The answer, lamentably, is that killing children is a profitable 'pastime' in Brazil. The so called 'cycle of impunity' means not only neglect or omission, but a rather profitable corruption scheme within public security and law-enforcement agencies. Tania de Almeida, head judge of Duque de Caxias Court, delivered a powerful speech at the Street Children Hearing in Copenhagen. The judge explained a vicious circle: the powerful elite in Rio pay private security agencies to provide for its safety; these agencies are headed by police officers or chiefs of the Military Police; rank-and-file police officers, unable to live on their salaries, often moonlight, quite commonly for the security agencies; reassured by the cycle of impunity, the security agencies branch out into 'illegal' business, which as often as not, turns out to be 'cleaning up' the streets for dissatisfied merchants; cleaning up the streets comes to mean eliminating the children of the poor perceived as one of the source of Rio's modern-day problems. Judge de Almeida went on to characterize the staff of these private security agencies as largely comprised of professional killers. Finally, according to de Almeida, there are several Rio 'parlamentares', or city officials, who, once professional killers themselves, currently protect their 'successors'.
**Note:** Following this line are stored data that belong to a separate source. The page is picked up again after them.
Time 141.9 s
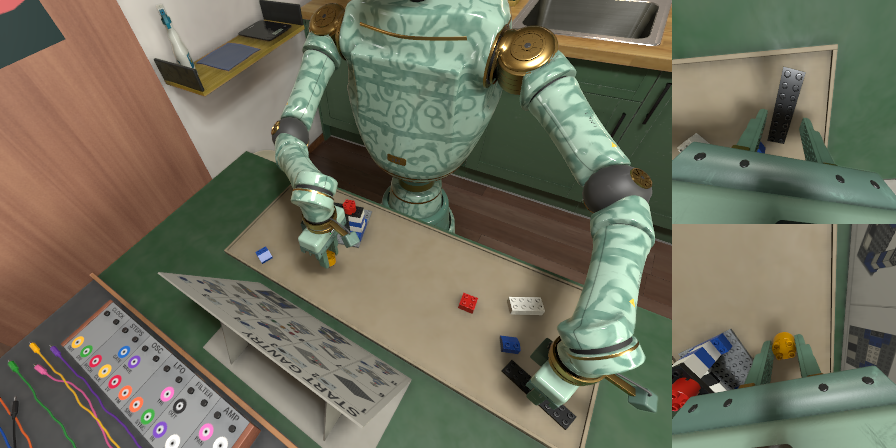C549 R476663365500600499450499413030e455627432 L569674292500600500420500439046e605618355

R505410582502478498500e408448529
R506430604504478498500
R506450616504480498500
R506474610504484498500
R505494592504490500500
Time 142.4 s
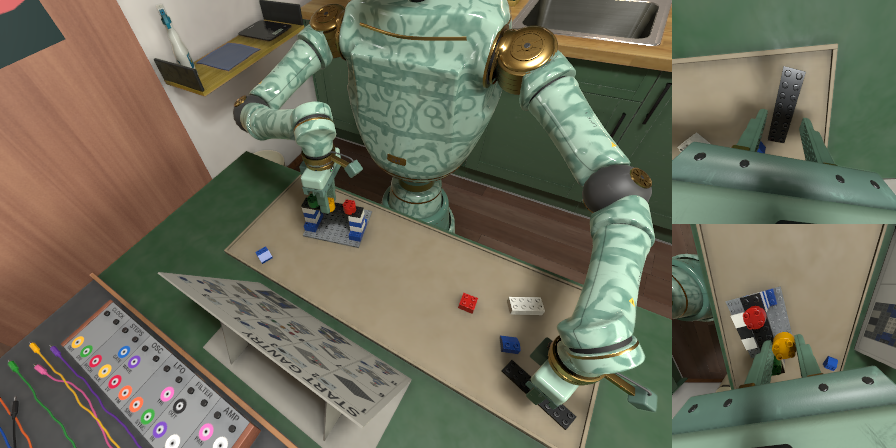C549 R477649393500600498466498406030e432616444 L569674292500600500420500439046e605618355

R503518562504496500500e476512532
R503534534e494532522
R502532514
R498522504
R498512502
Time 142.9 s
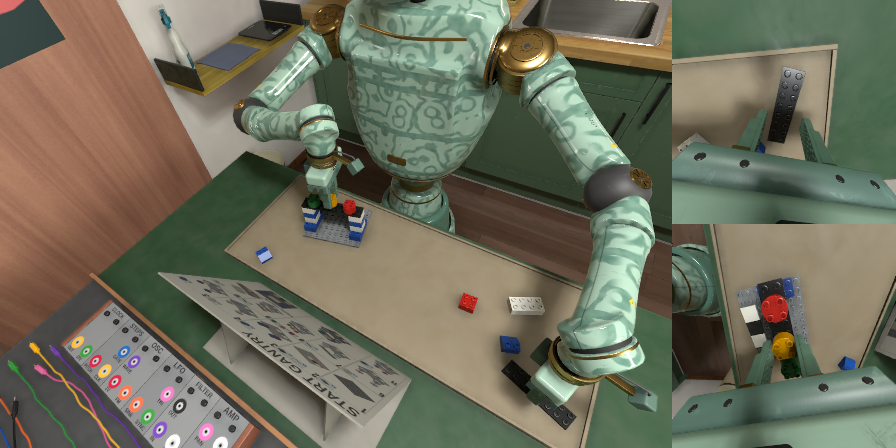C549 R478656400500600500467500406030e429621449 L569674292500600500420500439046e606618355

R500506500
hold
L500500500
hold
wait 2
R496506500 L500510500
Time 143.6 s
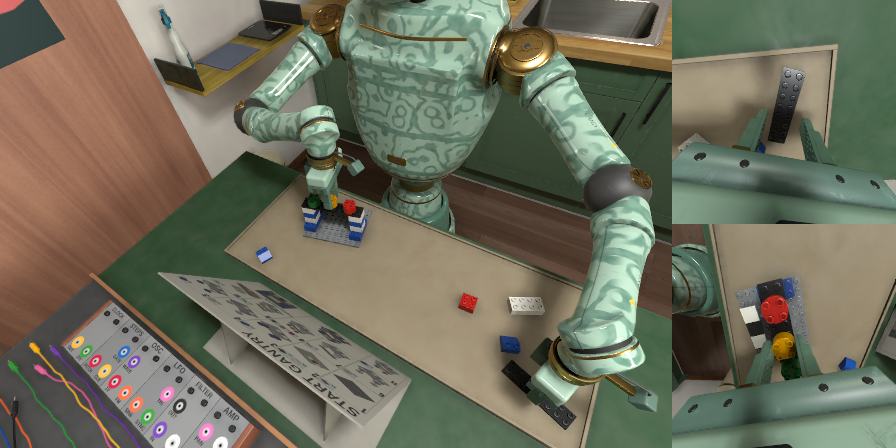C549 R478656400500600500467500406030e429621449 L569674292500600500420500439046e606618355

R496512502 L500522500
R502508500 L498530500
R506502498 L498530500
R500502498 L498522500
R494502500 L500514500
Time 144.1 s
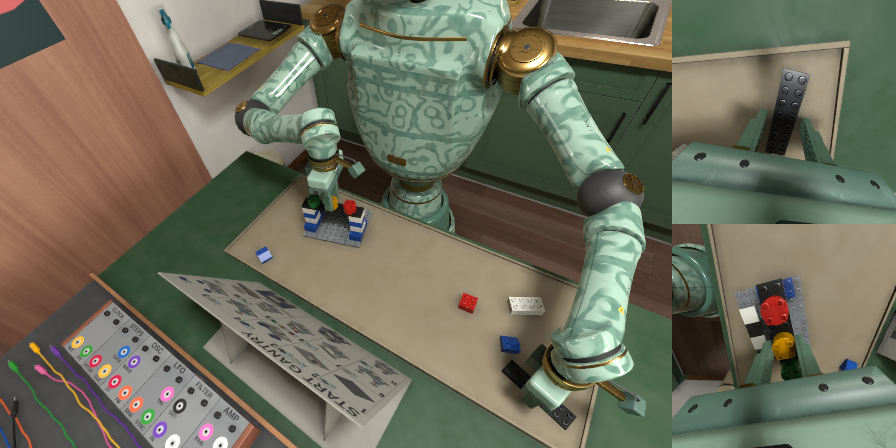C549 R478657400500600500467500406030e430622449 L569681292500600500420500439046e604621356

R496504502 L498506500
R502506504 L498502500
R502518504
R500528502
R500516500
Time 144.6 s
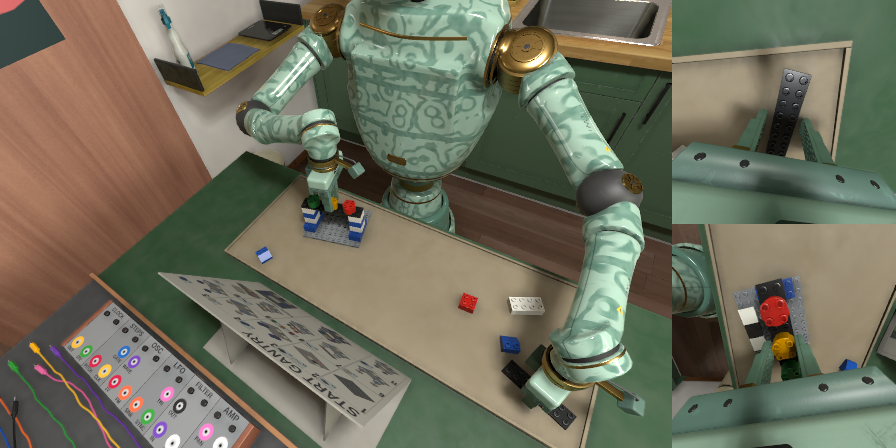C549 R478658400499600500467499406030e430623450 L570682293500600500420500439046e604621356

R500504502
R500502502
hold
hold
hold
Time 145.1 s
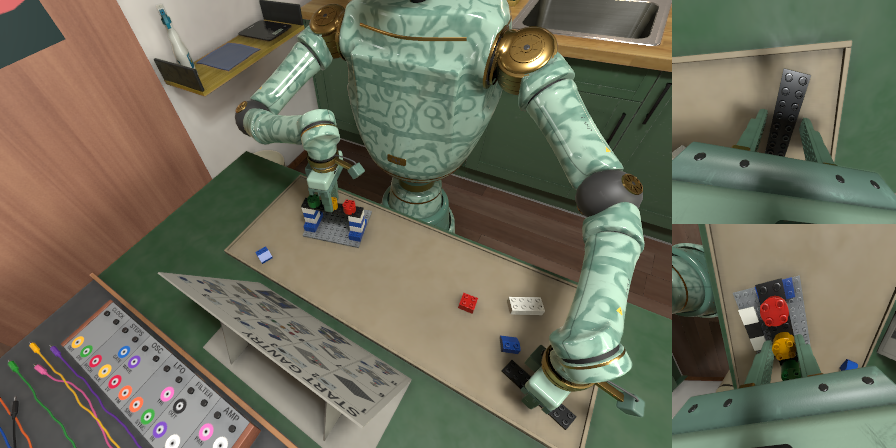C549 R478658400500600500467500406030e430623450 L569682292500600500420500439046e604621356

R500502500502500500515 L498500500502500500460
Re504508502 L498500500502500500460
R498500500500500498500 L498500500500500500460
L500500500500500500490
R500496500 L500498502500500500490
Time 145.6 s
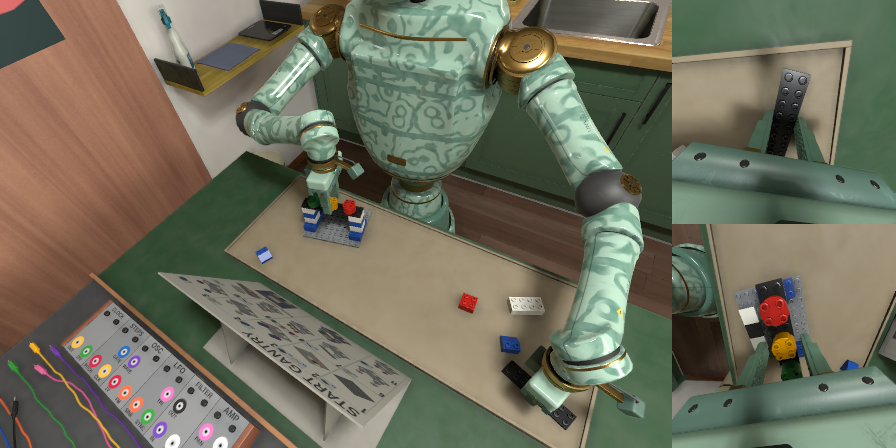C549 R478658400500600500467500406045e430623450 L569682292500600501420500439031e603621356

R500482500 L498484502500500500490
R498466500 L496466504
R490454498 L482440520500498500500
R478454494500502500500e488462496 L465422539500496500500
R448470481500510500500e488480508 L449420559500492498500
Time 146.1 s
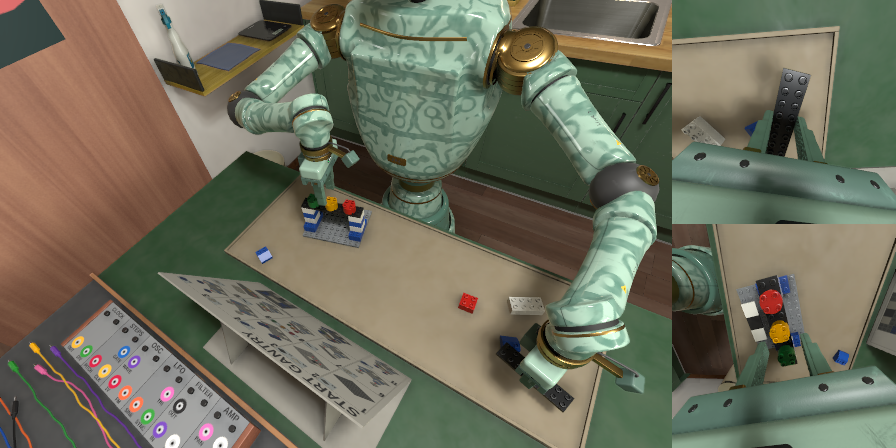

Clearly, there is a perceived benefit to killing destitute children, not only to those who directly profit from it, i.e., the hit-men. When street children die it also 'benefit' the people who paid the professional killers to clean up the streets in the first place. The benefit of children-free streets can get to be very expensive, since the killers need protection at the judicial level as well, and this is where corruption comes into play. Money and political power are the most common means of undermining the law in Brazil. Ultimately, the Children and Adolescent Act (ECA) and the U.N. Convention on the Rights of the Child become dead-letters. Despite well-voiced national and international outrage, murder, the most violent abuse against children, continues to go unpunished by the government. According to Amnesty International, 90% of the killings of impoverished Brazilian children and adolescents--who are mostly of African descent--have never been resolved because of the infamous cycle of impunity. As a result, the killings escalate.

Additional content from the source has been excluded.